Wednesday, 5 October 2011

今天的感想 / today's reflection

今天是desara puja。。大家绕着Sangam。。走到那里就puja到那里。。今天有机会根本地员工近距离接触。。当然所有同事也在场。。大家有说有笑。当然。。大大声说话是很正常的。。只是,突然觉得,为什么我们做事常有磨擦?为什么大家不可以体谅大家。。在这里,常常都是能者多劳。。可是,再能的人,都会垮!
当然,也在想,为什么要那么生气一些人?为什么不可以宽容点,原谅他们?虽然,自己觉得那些事,是理所当然的,可能对他们来说并不是。。只是,我们是重视团队的。这就变成他人的负担,也同时造成双方的不满! 我要如何才可以做到忍一时,风平浪静;退一步,海阔天空呢?

today is dasara puja day. everybody walk around Sangam and did puja wherever we go.
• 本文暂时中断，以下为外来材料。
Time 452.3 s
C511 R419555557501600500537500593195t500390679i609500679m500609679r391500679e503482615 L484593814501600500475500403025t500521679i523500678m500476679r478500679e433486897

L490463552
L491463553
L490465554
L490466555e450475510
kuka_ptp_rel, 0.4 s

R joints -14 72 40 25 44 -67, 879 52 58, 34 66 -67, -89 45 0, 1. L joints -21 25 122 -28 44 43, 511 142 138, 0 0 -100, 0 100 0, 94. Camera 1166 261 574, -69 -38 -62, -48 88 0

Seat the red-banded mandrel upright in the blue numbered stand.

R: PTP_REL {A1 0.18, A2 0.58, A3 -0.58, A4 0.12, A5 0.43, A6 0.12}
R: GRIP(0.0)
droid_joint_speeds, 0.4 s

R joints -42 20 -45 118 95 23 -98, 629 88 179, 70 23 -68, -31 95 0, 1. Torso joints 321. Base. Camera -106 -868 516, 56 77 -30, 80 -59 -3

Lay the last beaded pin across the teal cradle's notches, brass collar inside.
Today everybody had chance to be with everybody, with local staff, with all the staff. everybody enjoyed, but for sure there were still a bit yelling here and there!
at the same time, i was thinking,why in the working environment, we always have conflict? why we cant understand others needs? here, whoever can take more, she will definitely has more. but,,whoever is stronger, she will also collapse as she is only a human!
also, why i always mad at others? why i can just forgive them easily?even though some things that i feel its logically thinking, but may be for them isnt. but, here we talk about team. if we cant understand others, this will become an issue to other, and also we will mad at each other!
i really asking myself, when can i really realisticly practical patience?